As AI capabilities become more powerful, organisations need more than intelligence. They need control.

They need to know:

    • Which agent accessed which data
    • What permissions it had
    • What actions it took
    • Why those actions were taken
    • Whether those actions complied with policy
    • How decisions can be reviewed later

Without those answers, AI remains difficult to operationalise at scale.

From AI tools to AI work

I believe the next phase of enterprise AI adoption will not be defined by better chat interfaces or more sophisticated models.

It will be defined by the ability to embed AI directly into governed business processes.

That means connecting agents to structured records, workflows, documents, tasks and operational data.

It means allowing agents to participate in work rather than simply commenting on it.

Most importantly, it means ensuring that every action remains subject to the same controls, permissions and oversight that organisations already expect from human users.

In legal operations, for example, an agent should be able to:

    • Review an intake request
    • Identify missing information
    • Update structured records
    • Draft documentation
    • Create follow-up tasks
    • Escalate exceptions
    • Support lawyers through high-volume process work

But it should do so within an environment that maintains accountability, security and auditability.

The goal is not autonomous AI. The goal is governed AI-enabled work.

Why governance becomes more important as agents become more capable

There is an assumption in some parts of the market that governance slows innovation.

In reality, governance is what enables adoption.

The more capable an agent becomes, the more important governance becomes.

An agent that only answers questions presents one level of risk.

An agent that can update client records, trigger workflows, generate documents and complete tasks presents another.

Enterprise organisations are not looking for unrestricted autonomy.

They are looking for controlled delegation.

They want agents that can operate within defined boundaries, under clear authority, with complete visibility of outcomes.

This is particularly true in regulated industries where confidentiality, privilege, client obligations and operational risk cannot be compromised.

MCP and the future of enterprise AI

This is why Model Context Protocol (MCP) is attracting so much attention.

MCP provides a standardised way for AI agents to interact with enterprise systems and perform meaningful work.

But connecting an agent to a system is only the starting point.

The real value comes from what sits behind that connection:

    • Authentication
    • Permissions
    • Process controls
    • Data governance
    • Auditability
    • Operational oversight

In other words, governance.

As organisations move from experimentation to deployment, these capabilities will become increasingly important.

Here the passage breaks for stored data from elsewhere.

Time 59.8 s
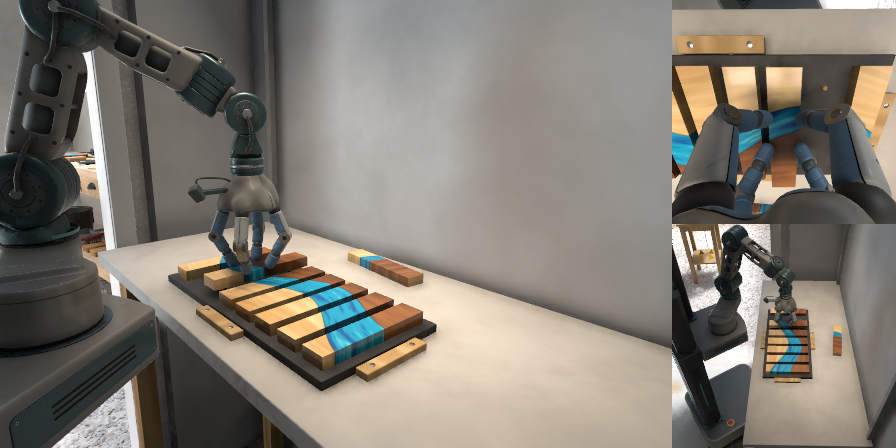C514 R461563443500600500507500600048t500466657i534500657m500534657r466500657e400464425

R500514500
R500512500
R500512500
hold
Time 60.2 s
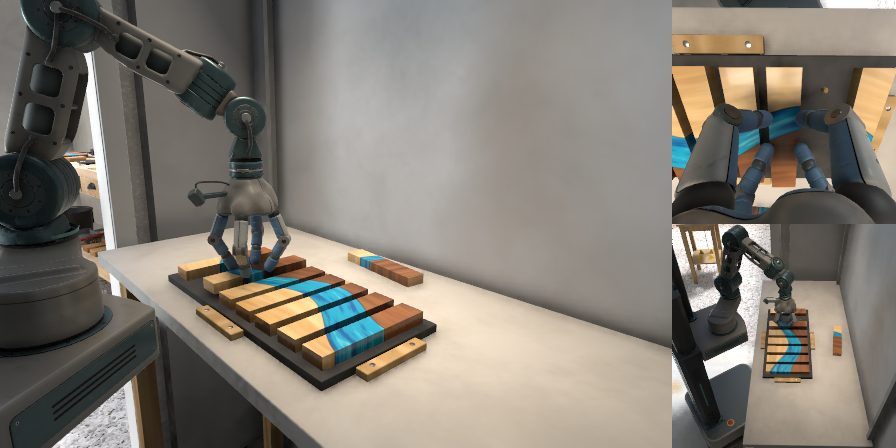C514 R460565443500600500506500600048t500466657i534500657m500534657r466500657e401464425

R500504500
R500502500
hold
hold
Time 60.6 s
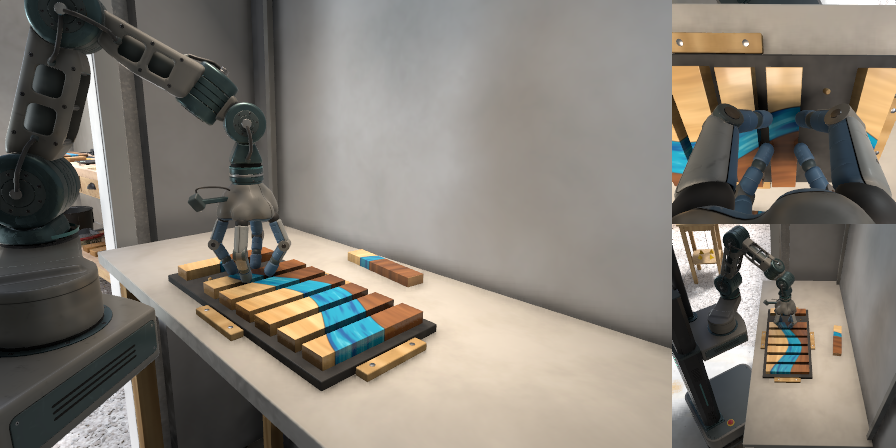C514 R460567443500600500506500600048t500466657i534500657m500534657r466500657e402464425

The winners in enterprise AI will not simply be the organisations with access to the most advanced models.

They will be the organisations that can safely operationalise those models inside their business processes.

The conversation we should be having

The industry is understandably excited about agents.

We should be.

The potential is enormous.

But we should spend less time asking what agents can do, and more time asking how organisations can govern the work they perform.

Because ultimately, AI will not create value simply by being intelligent.

It will create value when it can participate in real work, within real processes, under real governance.

That is where enterprise adoption happens.

And that is where the next chapter of AI begins.